In 500 riportati a Tripoli: un fuggitivo morto per gli spari della guardia costiera di Serraj

Lampedusa assediata Sudanese ucciso in Libia L'Ue: «Chiudere i centri»

Uno dopo l'altro barchini e pescherecci raggiungono Lampedusa. Senza sosta. Alcuni vengono individuati in mare dalle forze dell'ordine, altri approdano sulle spiagge, dove i migranti tentano di disperdersi. Non si fa in tempo a svuotare l'hotspot dell'isola trasferendo gli ospiti in altre strutture che arrivano nuovi gruppi. Così nella notte tra giovedì e ieri, quando sono arrivati altri 42 stranieri. Erano su due barche in legno, una con 15 e l'altra con 27 persone, che sono state individuate dalla Guardia di finanza all'imbocco del porto. Dal 1° gennaio al 20 settembre si registrano 6.623 arrivi, con una escalation in questo settembre nero che, se è caratterizzato da particolare instabilità politica in Libia, deve i suoi continui sbarchi anche alla politica dell'accoglienza a tutti i costi del governo giallorosso che probabilmente non fa bene a nessuno se solo si pensa che i criminali che si arricchiscono sulla pelle dei migranti stanno approfittando del momento per organizzare i viaggi, e più natanti in mare significa anche maggiore possibilità di naufragi.

La conta degli arrivi in Italia sarebbe più numerosa se la guardia costiera libica non avesse individuato dei gruppi che tentavano la traversata. Negli ultimi 6 giorni ha riportato indietro 500 persone.
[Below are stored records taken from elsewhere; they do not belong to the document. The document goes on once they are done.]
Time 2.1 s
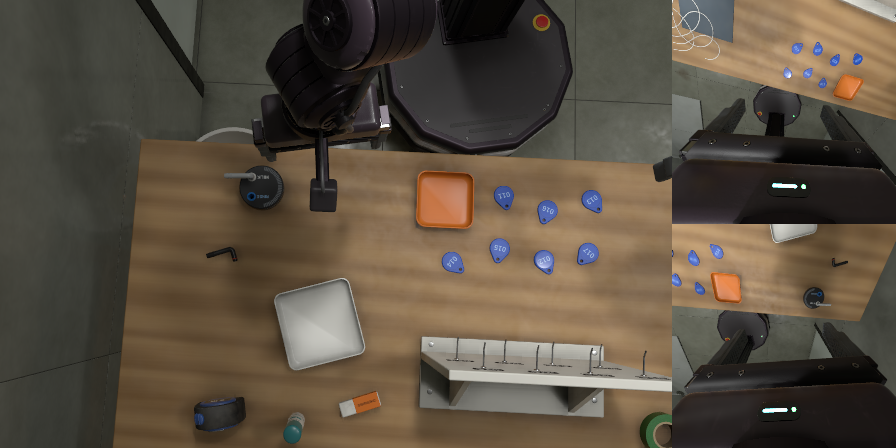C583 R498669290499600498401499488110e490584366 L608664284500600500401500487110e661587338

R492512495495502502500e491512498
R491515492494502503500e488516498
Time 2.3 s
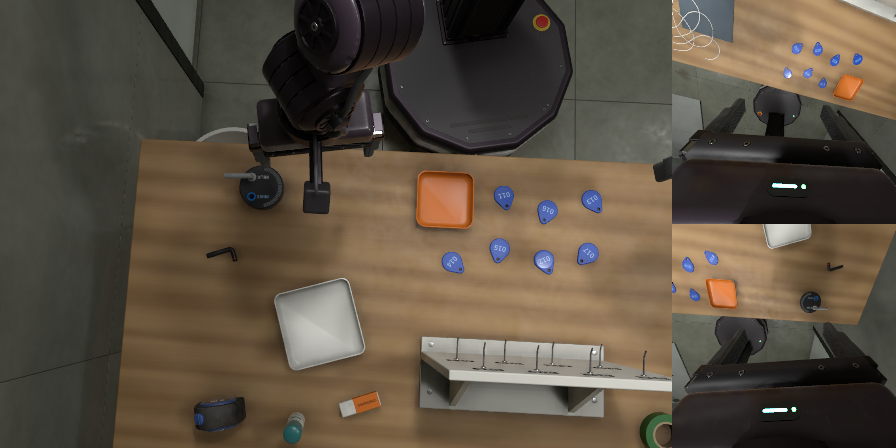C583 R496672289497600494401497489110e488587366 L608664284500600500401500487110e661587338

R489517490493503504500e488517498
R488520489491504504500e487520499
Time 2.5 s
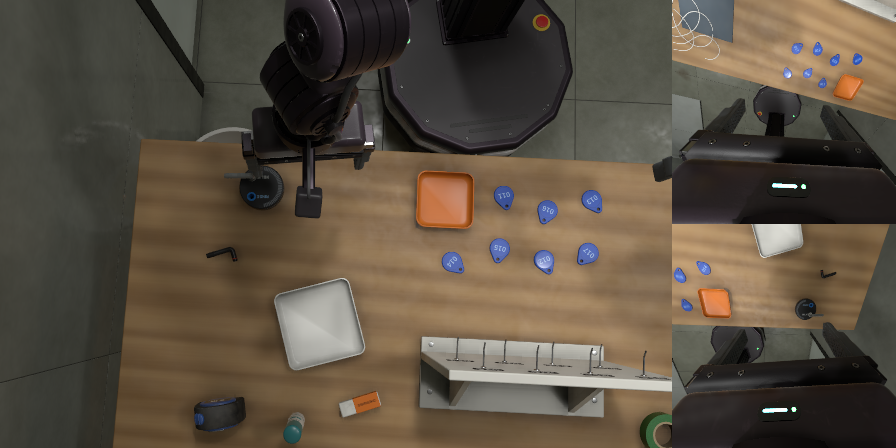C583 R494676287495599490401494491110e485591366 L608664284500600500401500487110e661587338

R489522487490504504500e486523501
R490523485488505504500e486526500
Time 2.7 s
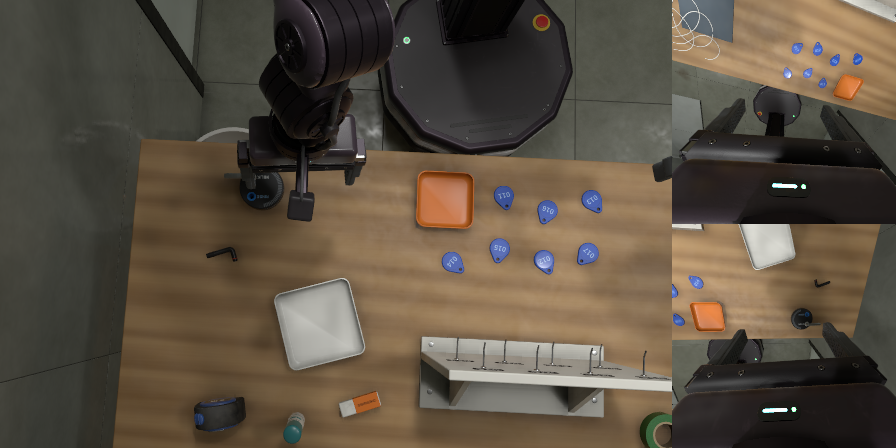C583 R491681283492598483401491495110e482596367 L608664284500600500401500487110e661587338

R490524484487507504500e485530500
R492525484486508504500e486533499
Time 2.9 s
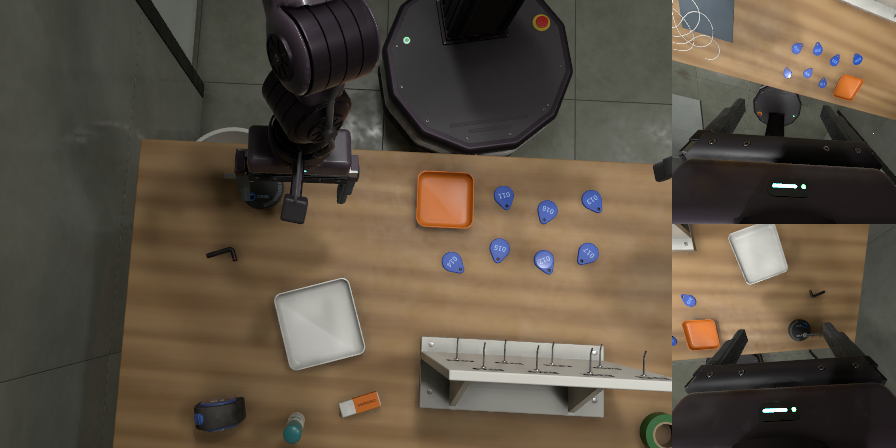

In una di queste operazioni è stato ucciso un sudanese. Era stato riportato ad Abusitta (Tripoli) con i 102 compagni di viaggio. Tutti hanno tentato di disperdersi perché temevano di essere rinchiusi nei centri di detenzione. Sono stati esplosi colpi d'arma da fuoco in aria e uno ha centrato l'uomo allo stomaco. Malgrado l'intervento di un medico dell'Oim (Organizzazione internazionale per le migrazioni), agenzia collegata alle Nazioni Unite, l'uomo è morto in ospedale due ore dopo. L'Oim ha condannato l'azione e ha chiesto alle autorità libiche di indagare e consegnare i responsabili alla giustizia. «L'uso di proiettili contro civili, uomini, donne e bambini vulnerabili disarmati è inaccettabile in ogni circostanza e genera allarmi sulla sicurezza dei migranti e del personale umanitario» ha detto Leonard Doyle dell'Oim. Fa eco la dichiarazione della portavoce del Servizio esterno Ue, Maja Kocijancic, che aggiunge: «Stiamo lavorando per la chiusura dei centri di detenzione per avere strutture in linea con gli standard internazionali». Sono circa 5mila le persone, sia uomini che donne e bambini, detenute in questi centri. Matteo Orfini punta il dito contro «gli accordi Italia-Libia voluti dal governo Gentiloni» e ritiene che il governo libico non sia un interlocutore affidabile.

Intanto l'attenzione dell'Ue è rivolta ad altri accordi, quelli inerenti all'assegnazione di un porto sicuro ai migranti, all'accoglienza e alla redistribuzione. Il trattato di Dublino va rivisto senza escamotage per far ricadere sull'Italia i maggiori oneri del fenomeno migratorio. Lunedì i ministri dell'Interno di Italia, Francia, Germania, Malta, sotto l'egida della presidenza finlandese, si sono dati appuntamento a Malta, dove i nodi principali che saranno trattati sono il sistema di rotazione dei porti di sbarco e «lo status» dei migranti da ridistribuire tra gli Stati membri.

Le risultanze saranno portate all'attenzione dei capi di stato e di governo europei al summit del 17 e 18 ottobre. L'obiettivo dell'Italia è che siano ridistribuiti tutti gli stranieri e non solo quelli che possono chiedere asilo, come previsto inizialmente dalla proposta del 2015 della Commissione europea.